Alexandra Carrasco – Ecrivaine

Maurange Anne

Anne Maurange est illustratrice. Ses dessins de presse ont été publiés depuis plus de vingt ans dans par de nombreux journaux et magazines pour lesquels elle croque avec humour l'évolution de notre société.
Partageant son temps entre l’effervescence de Paris et la campagne de la Suisse normande, ses recherches sont également celles d’une plasticienne qui ne cesse de s’interroger sur le rapport de l’homme à son environnement. Né de sa passion pour la marche, ce questionnement s’exprime à travers dessins, videos et installations, qu’elle présente dans des expositions régulières, seule, ou en collaboration avec d’autres
artistes.  En 2019, l’exposition « Le chant des méandres » a été l’aboutissement de plusieurs mois de travail sur le rapport « Pays / Paysage », mené dans le secteur des gorges de l’Orne, en duo avec la céramiste Valeria Polsinelli.

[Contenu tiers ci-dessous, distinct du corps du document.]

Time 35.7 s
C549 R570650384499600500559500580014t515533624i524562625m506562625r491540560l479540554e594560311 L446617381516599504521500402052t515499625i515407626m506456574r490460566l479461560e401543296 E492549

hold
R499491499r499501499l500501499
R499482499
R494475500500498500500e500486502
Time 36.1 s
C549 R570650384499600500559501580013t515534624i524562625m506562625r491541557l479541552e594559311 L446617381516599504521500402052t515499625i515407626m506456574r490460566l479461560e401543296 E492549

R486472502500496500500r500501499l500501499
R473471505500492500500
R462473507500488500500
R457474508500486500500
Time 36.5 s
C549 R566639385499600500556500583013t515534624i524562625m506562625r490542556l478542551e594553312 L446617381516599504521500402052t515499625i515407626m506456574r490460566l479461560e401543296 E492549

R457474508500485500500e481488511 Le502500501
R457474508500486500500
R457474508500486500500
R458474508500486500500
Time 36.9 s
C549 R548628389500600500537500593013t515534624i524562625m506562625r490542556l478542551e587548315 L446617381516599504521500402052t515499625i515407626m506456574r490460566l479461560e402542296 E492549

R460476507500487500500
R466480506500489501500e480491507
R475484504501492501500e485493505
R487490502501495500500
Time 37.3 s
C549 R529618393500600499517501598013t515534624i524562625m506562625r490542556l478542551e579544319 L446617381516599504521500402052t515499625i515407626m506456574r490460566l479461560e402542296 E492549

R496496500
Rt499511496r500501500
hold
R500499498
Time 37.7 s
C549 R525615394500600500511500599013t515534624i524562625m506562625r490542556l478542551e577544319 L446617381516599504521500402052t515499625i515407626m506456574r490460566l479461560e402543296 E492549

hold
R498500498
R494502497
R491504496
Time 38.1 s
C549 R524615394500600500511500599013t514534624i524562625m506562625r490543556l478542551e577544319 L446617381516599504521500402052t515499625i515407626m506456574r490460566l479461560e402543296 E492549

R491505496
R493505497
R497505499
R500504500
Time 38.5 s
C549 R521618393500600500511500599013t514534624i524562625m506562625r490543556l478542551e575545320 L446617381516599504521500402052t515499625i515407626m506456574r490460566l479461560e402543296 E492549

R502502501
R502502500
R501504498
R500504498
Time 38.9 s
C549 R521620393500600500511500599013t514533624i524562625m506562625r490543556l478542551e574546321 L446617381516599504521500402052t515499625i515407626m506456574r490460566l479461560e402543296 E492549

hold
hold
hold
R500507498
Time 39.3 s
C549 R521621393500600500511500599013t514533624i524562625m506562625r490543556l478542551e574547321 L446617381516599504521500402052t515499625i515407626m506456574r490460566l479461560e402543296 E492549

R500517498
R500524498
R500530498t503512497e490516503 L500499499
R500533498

Parrot-Lagarenne Joêl-Phillipe

EXPOSITIONS Portraits de chaussures / Histoires de pieds
Musée de Roman (2010)
Keramjk Symposium 2010 (Gmunden, Autriche)
Résidence d'artiste
Biennale de Vallauris 2010
Anima Animalia
Biennale de la Céramique 2009
Musée de Châteauroux
Pièce exposée achetée par le musée
Sungkok Art Museum, Séoul, Corée (2009)
Portraits de chaussures / Histoires de pieds
Thailand Design & Creative Center, Bangkok, Thailande (2009)
En plein vue, French artists in New-York
Contemporary Art Network, USA

Vignal Anne

Anne Vignal, artiste française née à Paris en 1964, est issue d’une famille d’artistes: ses grands parents sont peintres, son père est architecte et sculpteur. Elle est formée auprès du peintre Jean Leduc et à l’Ecole nationale Supérieure des Beaux-Arts de Paris. Depuis 1990, Anne Vignal expose régulièrement en France (galerie du Haut Pavé, galerie Berthet Aittouares, galerie Tristan, Centre d’Art le Carmel, Tarbes, Jardin des Invalides, Château de Laréole..., ) et à l’étranger (galerie Kwai, Hong Kong, Corée, galerie Esma Alger, galerie Blom Hollande, Kaust University Arabie Saoudite, le Caire, Egypte...). Elle réalise des installations monumentales dans l’espace public (Dreux, Chapelle de l’Hotel Dieu - Paris, Jardin des invalides...) Ses oeuvres figurent parmi différentes collections publiques et privées (Fondation Colas, Fondation Daniel et Florence guerlain, Ville de Tarbes...) Son travail a fait l’objet de plusieurs catalogues monographiques.Elle collabore régulièrement avec des architectes pour des projets dans la cité. Elle a produit une œuvre, un festin de couleurs, qui est aussi un festin du vivant.